Good night, Ginger…

Ginger is dead. Ginger died just before bedtime. We were devastated. Our children, they wailed and they wailed and they wailed, they would not be consoled. Our household poured ashes on herself and everywhere was cold as warmth fled in hot pursuit of Ginger’s beautiful spirit. We called our friends to come help us with yet another rite of passage. Our friends rushed by in the night to comfort us and to take the children away from our house, the pantheon of death. Heartbroken, our children piled into our friends’ minivan, the one with the DVD player mounted on its ceiling. Grief brings so much sadness out of children and they lean on creature comforts for succor.  Our son took his teddy bear, our other son took his PlayStation videogame, our daughter took her laptop and our other daughter took her pretty dresses to go play house over at our friends’ house. Our friends waved us goodbye and they said, don’t worry, the children will be alright, tomorrow they will have fun, they will go to the mall and they will go to the playground that comforts sad children. And the children’s smiles strolled past tear-stained cheeks; this is one promise that will be kept. And my wife and I, we stayed behind to prepare Ginger for the final journey. Children should never participate in the rituals of death. It is not nice. And it is taboo.

 Ginger is dead. Ginger looked nice in death, finally at peace from a restless, restless world. My wife and I, we slept the sleep of travelers carrying a ship of problems on our teeny chests. Come dawn, I slipped out of sleep and my lover’s arms and stepped out of the house to wait for the pall bearers.

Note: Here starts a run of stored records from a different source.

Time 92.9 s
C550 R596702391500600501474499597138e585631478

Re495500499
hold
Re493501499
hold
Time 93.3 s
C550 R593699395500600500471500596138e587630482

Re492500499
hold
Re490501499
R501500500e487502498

They will come for Ginger and I can only watch the beginning of the journey. I will not go with Ginger. We live in America but we are Nigerians and our customs die hard. Elders don’t go to the burial ground. The pall bearers will come for Ginger and I shall go back inside to my lover and the rest of our life’s challenges. Life goes on. The rumble of the truck’s engine announces the coming of the pall bearers, dispatch riders of the final journey. The truck rumbles to a stop at our house and wordlessly, two pall bearers step out, two princes of the age group that buries people and their garbage. They say not a word to me and as silently as they come they leave with Ginger. The darkness swallows my sighs. I have seen many deaths. I have seen many births. Been there, done that. But this one hurts because our children hurt. The seasons change and the seasons change and after a while you get used to the changing of the seasons. Been there, done that. But this one hurts because our children hurt. I step back in the house and I think I need a stiff drink but it is just dawn, who drinks in America at dawn? I shall miss Ginger. But old men don’t think about these things. What if your emotions betray your hurt and you cry who will pay the fines to greedy elders? I can’t afford a fine; hell, I haven’t paid my mortgage this month.

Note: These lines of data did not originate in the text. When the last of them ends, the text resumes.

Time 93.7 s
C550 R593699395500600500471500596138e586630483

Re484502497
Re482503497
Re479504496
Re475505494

Ginger is dead. I step into our bedroom. My life’s companion is sitting up waiting for me. She is not happy. She should be sad. And she is sad. Because Ginger is gone. She asks: Did the trash truck come already, I was asleep. Yes, I say. Did you take out the trash? Yes, I say. Yes, the trash truck came. Did they take Ginger? Yes, they took Ginger. Listen to me, she says, this is the last time those children will have pets in this house, do you hear me? We are Africans, we are not white people! I am tired of burying rats! Ginger was not a rat, I wail, grief overwhelming my judgment, Ginger was a gerbil! Same difference, she counters, Ginger was a rat! I am tired of burying pets, she moans, America is hard enough without pets, no more fish, no more rats, no more gerbils, no more hamsters! And the day you bring a dog into this house, that day you have chosen between me and an animal!

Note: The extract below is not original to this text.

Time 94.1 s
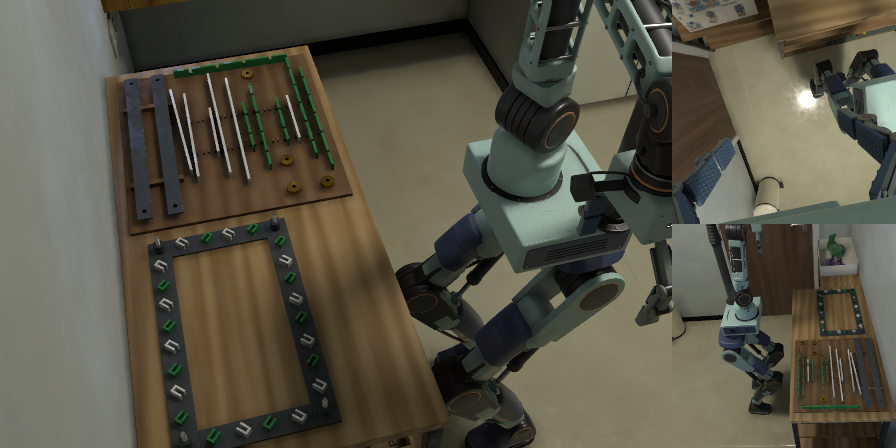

Ginger is dead. In the darkness, I hold on to my lover hoping for the sound of Ginger rolling his wheel in his cage once my lover’s rage stops rumbling. I need a drink but it is too early in America for a drink.

 

 

 

8 thoughts on “Good night, Ginger…”

  1. Gerbil! I even thought it was a proper dog! You don become proper Oyinbo man. What would they do with such a thing in your village? Roast it! Sorry, anyway. You didn’t say how many years the thing lived

  2. I can relate with your loss and the grieving over a pet! They actually become a family member at the end and their death hurts. But I thought ginger was a cat or a rat.

  3. Present grief. So present I touched it. That was sad.

    “Ginger was not a
    rat, I wail, grief overwhelming
    my judgment, Ginger was a gerbil!”